What is the Y intercept and equilibrium quantity with these equations?

Here is a question and answer about the economics of solving for an equilibrium quantity value.  The question is:

1. Suppose demand and supply functions are given by Qs = 5 + P and Qd =50 - ½P respectively. Then the equilibrium QUANTITY is what?
2.In the equation Y = 6 - 2.0X the y-intercept is?
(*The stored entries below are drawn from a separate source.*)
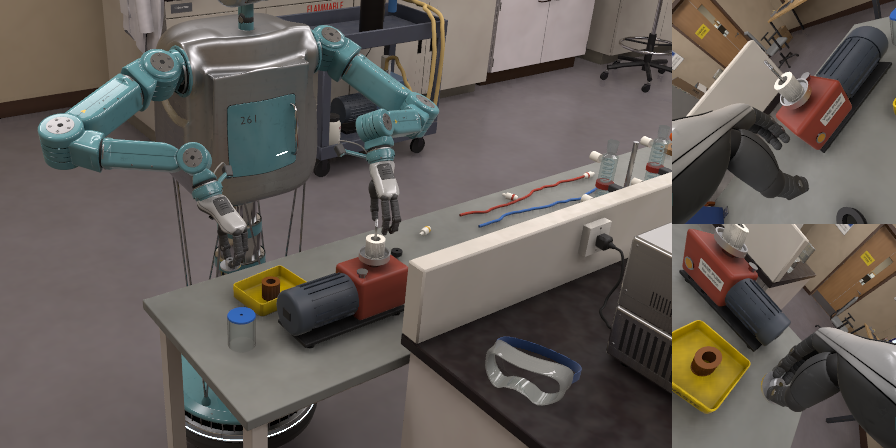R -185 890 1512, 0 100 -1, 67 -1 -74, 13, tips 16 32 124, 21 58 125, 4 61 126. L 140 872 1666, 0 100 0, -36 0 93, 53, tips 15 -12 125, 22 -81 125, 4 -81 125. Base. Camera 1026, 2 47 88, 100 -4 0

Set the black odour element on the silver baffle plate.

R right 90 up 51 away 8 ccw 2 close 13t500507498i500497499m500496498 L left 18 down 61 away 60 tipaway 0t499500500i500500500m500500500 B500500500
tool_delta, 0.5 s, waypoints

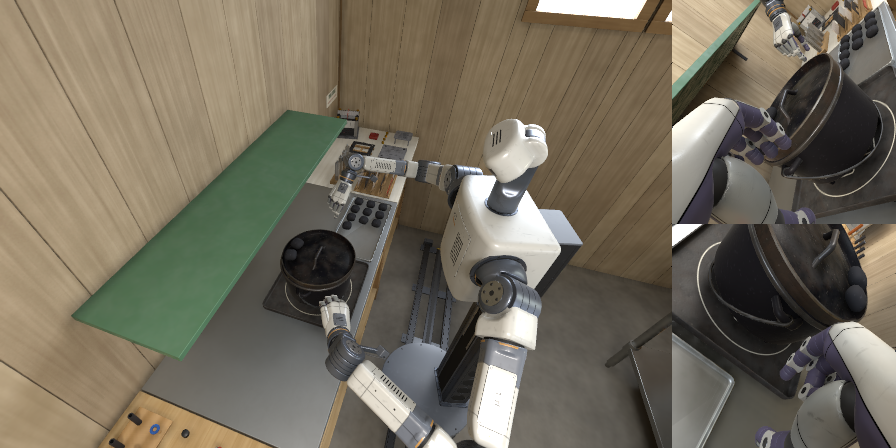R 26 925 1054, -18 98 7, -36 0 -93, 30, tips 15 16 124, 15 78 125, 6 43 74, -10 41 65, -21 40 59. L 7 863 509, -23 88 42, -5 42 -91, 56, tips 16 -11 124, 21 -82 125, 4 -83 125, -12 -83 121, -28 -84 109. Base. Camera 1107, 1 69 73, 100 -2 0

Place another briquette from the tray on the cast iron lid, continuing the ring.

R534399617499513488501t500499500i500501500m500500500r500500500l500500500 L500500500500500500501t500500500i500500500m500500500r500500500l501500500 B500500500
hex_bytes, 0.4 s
Now remember that to solve for equilibrium price and quantity, you need to set the quantity supplied equal to the quantity demanded, and solve for price.  You can then plug your price into either quantity equation (or both to check your math) to solve for equilibrium quantity.  So first set your Qs equal to your Qd:

Qs = Qd = 5 + P = 50 – (1/2)P
5 + P = 50 –(1/2)P

So subtract 5 and add ½ P to both sides to get:

(3/2)P = 45 or P = 30

We can get P = 30 by dividing 45 by 3, and then multiplying it by 2.  We can then plug our equilibrium price back into our quantity equations to get:

Qd= 5 + P = 5 + 30 = 35, and for Qs as well:

Qs = 50 – ½ * 30 = 50 – 15 = 35

So 35 is our equilibrium quantity.

For the second problem, finding the Y intercept from an equation, we need to look for the constant, which is also known as the intercept.  Traditionally, an equation is written as:

Y = a + bX,

Were Y represents a variable (such as quantity) and X represents a variable (such as price) and ‘a’ and ‘b’ are coefficients or fixed values.  You can see that ‘a’ is independent of X, while ‘b’ interacts with X.  ‘a’ is our intercept value, because it is the value of Y when X=0, and ‘b’ is our slope term because it shows how much Y will change as X changes.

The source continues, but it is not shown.